A result of Th1 illness is a dysregulated vitamin D nuclear receptor (VDR). The VDR is dysregulated by the bacteria acting as an antagonist disabling it. It will result in a high 1,25-D blood assay so that this assay is an indicator. Most doctors only test for the 25-D. Three years ago mine measured 50 pg/ml. The Merck manual says anything over 45 pg/ml will leach calcium from bone. My wife just had her 1,25-D tested and it is an alarming 64 pg/ml. We are in the process of starting her on the MP. Her symptoms are CFS, IBS, OCD as the big ones.

Gene
Hi Gene,

I pray that you are still hanging around as I very much appreciate your insight and generosity in taking the time to share. My mind is full of questions, and I am attempting to remain calm and not overreact to the new questions that are surfacing.

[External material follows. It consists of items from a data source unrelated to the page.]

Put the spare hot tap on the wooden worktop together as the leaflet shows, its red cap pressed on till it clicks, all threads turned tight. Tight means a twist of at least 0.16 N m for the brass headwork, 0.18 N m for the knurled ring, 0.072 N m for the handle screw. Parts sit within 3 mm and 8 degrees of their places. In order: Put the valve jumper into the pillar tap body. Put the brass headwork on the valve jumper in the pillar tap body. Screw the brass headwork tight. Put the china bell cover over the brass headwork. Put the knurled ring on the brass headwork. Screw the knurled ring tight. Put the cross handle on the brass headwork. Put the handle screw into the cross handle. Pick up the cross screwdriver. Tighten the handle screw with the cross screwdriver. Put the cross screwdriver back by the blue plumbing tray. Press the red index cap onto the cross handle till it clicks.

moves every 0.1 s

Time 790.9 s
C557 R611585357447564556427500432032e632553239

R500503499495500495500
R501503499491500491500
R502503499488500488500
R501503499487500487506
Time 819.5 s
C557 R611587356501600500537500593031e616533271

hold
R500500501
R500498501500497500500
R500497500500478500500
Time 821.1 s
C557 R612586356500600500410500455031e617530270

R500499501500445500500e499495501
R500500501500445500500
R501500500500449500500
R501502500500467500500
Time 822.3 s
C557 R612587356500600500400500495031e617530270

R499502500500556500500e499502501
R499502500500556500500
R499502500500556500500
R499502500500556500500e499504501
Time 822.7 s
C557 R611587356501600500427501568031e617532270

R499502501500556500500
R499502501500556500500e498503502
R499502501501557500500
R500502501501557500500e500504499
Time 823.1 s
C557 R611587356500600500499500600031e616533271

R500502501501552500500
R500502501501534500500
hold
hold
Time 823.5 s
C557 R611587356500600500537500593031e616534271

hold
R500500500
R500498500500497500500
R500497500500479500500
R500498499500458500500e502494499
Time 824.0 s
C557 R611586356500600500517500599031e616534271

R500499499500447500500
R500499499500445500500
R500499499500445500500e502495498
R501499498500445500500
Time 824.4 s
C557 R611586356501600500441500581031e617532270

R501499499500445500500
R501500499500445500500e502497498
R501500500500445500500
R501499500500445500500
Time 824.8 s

I will talk with Sarah's doctor about blood tests. Do you know if the bacteria associated with Th1 infections are anaerobic? The reason I ask is that we address Sarah’s pain with hyperbaric oxygen treatments. If they are anaerobic, hyperbarics kill those bacteria and could affect tests results … but I suppose that if results come back normal, we might be able to assume that there was never a problem or that we are addressing it through hyperbarics??? The fact that Sarah’s pain resurfaces when treatments are stopped is concerning when considering an infection connection, as that would indicate that it is not being completely killed off.

Please, please continue to share. At this time we are attempting to rule out the possibility of Lyme. Is that too a Th1 infection?

I hope you will excuse me if I ask some dumb questions. This is a whole new “world” for me. Is it possible to provide a basic, easy to understand summary of the Marshall Protocol for Th1 infections or do you know where I might find such an explanation. When things get too in depth, especially initially, I must admit that much of it goes right over my head.